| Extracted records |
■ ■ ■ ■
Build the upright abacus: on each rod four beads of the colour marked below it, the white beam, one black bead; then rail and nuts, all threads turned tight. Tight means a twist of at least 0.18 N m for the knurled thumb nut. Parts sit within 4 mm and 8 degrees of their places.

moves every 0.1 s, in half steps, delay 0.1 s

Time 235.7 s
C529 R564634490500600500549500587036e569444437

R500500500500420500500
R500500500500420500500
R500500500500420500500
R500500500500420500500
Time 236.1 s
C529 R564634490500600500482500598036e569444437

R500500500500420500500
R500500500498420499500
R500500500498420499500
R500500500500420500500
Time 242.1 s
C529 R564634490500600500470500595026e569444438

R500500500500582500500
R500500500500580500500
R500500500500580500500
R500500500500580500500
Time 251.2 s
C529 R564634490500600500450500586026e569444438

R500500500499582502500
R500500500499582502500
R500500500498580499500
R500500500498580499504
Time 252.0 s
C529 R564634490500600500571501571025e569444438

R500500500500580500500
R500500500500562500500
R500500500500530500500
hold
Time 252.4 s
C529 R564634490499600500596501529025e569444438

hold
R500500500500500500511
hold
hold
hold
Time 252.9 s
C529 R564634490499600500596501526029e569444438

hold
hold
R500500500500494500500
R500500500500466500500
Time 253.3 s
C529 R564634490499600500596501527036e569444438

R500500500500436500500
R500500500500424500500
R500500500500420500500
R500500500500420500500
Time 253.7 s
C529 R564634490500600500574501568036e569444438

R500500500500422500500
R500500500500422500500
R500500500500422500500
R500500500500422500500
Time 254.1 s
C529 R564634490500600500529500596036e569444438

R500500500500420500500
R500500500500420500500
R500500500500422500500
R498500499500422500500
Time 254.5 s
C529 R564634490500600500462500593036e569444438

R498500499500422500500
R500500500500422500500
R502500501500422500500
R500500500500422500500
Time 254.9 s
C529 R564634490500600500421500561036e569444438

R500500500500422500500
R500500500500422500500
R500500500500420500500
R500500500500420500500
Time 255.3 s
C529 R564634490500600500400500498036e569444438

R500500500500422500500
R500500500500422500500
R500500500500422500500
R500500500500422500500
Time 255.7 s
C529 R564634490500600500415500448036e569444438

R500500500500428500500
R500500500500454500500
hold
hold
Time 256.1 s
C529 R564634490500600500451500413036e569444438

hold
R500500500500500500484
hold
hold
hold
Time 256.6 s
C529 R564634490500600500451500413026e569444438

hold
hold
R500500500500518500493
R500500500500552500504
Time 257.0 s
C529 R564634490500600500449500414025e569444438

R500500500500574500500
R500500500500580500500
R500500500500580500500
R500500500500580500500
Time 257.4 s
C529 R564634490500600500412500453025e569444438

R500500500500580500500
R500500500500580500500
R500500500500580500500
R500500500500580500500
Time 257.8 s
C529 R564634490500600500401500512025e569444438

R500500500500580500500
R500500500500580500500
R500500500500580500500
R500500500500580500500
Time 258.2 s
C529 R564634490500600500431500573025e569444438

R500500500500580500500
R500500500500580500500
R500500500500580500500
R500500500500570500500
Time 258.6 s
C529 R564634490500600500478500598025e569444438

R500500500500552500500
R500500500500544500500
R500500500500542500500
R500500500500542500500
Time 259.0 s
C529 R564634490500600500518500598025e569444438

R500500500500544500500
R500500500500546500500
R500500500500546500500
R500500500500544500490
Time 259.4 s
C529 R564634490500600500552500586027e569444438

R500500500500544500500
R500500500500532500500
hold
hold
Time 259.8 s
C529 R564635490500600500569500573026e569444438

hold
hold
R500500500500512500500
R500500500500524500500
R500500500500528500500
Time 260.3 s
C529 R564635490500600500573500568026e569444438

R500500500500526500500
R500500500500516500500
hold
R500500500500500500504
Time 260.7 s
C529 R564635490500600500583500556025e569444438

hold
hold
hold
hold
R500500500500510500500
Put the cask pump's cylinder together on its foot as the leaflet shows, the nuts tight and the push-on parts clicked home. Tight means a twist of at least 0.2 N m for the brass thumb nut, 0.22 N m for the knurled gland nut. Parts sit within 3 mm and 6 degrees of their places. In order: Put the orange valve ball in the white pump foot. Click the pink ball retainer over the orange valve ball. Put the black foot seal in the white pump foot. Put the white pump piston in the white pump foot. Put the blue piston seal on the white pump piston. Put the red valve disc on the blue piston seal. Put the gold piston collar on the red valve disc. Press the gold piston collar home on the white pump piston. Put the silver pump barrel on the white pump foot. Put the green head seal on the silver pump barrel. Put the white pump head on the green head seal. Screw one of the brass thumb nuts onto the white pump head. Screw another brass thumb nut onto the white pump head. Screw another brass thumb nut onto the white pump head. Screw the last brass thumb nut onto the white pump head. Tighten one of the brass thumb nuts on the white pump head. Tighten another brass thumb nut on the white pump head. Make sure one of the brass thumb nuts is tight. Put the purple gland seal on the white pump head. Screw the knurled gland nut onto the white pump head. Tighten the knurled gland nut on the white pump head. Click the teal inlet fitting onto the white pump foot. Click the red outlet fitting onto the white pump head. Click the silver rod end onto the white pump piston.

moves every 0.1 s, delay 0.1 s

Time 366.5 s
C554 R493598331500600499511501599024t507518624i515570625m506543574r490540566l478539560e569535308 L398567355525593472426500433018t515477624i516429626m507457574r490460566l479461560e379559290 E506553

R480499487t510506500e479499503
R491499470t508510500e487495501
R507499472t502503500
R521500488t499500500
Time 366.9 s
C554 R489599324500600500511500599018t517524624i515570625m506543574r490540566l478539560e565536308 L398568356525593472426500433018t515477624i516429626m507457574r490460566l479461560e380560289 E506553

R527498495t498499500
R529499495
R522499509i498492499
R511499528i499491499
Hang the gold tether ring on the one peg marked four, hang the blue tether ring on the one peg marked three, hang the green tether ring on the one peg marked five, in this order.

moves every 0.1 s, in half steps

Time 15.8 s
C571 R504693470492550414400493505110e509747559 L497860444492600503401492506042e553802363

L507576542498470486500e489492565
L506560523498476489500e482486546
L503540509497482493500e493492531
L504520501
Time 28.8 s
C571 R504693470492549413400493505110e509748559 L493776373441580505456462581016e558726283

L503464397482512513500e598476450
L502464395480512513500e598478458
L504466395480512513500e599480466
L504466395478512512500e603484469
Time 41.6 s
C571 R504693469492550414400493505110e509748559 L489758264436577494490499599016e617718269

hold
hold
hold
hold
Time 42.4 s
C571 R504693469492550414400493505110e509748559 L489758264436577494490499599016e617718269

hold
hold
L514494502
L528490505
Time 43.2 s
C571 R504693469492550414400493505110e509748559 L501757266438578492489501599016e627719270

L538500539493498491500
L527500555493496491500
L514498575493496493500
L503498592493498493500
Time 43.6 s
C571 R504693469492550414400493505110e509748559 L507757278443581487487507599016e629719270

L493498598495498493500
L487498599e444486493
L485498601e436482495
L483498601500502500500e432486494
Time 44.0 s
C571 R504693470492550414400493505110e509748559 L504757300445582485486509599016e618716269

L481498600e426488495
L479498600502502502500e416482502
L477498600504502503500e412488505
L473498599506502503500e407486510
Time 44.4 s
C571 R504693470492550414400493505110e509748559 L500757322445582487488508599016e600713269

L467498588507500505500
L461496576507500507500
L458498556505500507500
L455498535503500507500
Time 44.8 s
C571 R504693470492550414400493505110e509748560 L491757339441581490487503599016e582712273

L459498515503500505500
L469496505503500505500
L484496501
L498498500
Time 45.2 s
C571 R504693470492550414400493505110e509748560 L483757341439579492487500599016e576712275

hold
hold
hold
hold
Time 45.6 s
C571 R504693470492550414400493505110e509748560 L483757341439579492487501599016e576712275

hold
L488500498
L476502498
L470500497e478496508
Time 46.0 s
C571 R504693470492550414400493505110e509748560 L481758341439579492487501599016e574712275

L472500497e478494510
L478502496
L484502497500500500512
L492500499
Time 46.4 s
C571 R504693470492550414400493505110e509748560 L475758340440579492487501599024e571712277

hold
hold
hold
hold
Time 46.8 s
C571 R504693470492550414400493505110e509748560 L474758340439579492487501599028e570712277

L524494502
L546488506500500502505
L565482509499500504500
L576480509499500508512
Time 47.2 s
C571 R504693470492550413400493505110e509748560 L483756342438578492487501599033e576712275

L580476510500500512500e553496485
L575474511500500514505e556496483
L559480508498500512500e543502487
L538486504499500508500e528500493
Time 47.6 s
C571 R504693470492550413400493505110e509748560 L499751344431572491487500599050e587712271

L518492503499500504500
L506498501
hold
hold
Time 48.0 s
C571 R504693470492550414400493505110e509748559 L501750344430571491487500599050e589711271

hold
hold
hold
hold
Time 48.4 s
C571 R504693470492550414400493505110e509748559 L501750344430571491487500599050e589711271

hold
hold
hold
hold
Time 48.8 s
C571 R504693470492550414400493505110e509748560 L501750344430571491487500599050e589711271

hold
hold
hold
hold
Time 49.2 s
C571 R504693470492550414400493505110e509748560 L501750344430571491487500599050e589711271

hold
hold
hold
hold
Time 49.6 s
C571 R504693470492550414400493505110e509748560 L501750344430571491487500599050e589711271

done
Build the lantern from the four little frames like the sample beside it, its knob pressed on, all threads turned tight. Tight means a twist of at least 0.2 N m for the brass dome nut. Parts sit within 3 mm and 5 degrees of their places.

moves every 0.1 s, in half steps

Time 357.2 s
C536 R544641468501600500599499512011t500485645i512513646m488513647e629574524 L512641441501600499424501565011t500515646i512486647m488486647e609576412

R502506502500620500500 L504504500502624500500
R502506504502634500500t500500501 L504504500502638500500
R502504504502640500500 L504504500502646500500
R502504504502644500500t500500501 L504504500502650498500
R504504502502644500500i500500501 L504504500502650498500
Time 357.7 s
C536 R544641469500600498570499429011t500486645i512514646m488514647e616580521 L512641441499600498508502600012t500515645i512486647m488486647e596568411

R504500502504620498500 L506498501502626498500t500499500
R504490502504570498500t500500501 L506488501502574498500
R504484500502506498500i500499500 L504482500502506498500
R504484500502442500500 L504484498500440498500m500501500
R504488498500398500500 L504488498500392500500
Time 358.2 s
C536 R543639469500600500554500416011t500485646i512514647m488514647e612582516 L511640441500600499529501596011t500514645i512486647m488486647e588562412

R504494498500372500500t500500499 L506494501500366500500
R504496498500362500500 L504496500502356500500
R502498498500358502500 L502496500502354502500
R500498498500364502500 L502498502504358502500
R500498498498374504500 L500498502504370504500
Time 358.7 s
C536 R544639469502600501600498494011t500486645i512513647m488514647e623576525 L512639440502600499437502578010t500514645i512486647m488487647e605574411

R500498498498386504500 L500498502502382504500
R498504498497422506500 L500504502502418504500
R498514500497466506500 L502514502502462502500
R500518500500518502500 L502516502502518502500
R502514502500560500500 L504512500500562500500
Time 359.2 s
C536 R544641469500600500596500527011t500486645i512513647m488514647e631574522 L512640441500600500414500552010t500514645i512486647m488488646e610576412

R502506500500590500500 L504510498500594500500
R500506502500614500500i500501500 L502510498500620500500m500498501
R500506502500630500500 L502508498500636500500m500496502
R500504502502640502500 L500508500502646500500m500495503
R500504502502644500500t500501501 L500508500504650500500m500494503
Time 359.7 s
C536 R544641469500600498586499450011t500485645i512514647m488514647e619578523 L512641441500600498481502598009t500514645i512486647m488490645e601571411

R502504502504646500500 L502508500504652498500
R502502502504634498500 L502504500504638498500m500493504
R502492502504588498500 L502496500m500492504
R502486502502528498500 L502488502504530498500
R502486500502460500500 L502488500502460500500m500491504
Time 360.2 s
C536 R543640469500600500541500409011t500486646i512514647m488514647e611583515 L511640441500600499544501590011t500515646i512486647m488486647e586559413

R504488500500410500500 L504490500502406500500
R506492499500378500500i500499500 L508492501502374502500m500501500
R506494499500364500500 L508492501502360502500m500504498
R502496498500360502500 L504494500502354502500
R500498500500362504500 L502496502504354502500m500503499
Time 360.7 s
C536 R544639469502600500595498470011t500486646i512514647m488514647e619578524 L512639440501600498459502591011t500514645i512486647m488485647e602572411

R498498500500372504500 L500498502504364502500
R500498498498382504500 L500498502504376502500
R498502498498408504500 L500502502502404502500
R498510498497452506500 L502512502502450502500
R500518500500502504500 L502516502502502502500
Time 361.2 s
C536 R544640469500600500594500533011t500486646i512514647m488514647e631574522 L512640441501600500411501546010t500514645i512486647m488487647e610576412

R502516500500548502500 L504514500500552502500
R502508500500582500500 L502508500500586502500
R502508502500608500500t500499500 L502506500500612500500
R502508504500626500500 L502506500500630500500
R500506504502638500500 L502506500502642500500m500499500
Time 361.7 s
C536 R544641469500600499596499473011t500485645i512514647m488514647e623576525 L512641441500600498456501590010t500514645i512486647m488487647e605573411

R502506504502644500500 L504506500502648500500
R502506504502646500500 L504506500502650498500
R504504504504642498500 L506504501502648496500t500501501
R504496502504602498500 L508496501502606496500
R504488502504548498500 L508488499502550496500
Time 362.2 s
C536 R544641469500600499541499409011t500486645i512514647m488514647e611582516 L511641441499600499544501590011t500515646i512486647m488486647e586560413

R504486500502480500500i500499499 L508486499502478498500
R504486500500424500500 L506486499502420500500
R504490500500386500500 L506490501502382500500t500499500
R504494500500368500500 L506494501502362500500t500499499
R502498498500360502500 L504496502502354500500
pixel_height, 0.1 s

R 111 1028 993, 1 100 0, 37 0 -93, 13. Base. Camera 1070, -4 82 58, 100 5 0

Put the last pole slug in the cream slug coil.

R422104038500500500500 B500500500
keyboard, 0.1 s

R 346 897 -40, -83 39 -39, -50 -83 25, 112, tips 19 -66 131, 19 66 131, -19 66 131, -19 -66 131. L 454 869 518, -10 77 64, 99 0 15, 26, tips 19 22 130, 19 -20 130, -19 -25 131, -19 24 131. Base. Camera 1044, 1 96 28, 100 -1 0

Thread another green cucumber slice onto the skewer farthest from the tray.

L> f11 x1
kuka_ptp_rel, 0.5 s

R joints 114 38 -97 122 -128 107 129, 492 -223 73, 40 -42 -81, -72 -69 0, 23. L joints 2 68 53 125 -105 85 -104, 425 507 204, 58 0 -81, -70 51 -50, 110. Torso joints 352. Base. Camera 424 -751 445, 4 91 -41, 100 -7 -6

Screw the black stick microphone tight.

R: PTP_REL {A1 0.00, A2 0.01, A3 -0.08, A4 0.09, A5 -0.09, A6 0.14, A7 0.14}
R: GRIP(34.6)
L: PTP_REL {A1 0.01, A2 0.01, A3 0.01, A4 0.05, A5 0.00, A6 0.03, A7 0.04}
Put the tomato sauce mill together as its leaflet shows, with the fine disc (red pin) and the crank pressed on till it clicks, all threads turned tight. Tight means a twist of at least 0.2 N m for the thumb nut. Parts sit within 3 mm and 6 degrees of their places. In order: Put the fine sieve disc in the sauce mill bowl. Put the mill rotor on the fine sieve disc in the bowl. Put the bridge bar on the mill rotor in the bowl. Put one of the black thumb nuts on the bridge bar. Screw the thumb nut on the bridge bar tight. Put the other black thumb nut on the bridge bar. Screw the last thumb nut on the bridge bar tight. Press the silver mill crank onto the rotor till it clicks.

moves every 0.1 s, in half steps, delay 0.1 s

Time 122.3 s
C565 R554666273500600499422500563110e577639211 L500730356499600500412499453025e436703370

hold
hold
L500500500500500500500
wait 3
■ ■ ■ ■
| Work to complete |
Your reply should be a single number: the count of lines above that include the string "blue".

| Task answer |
2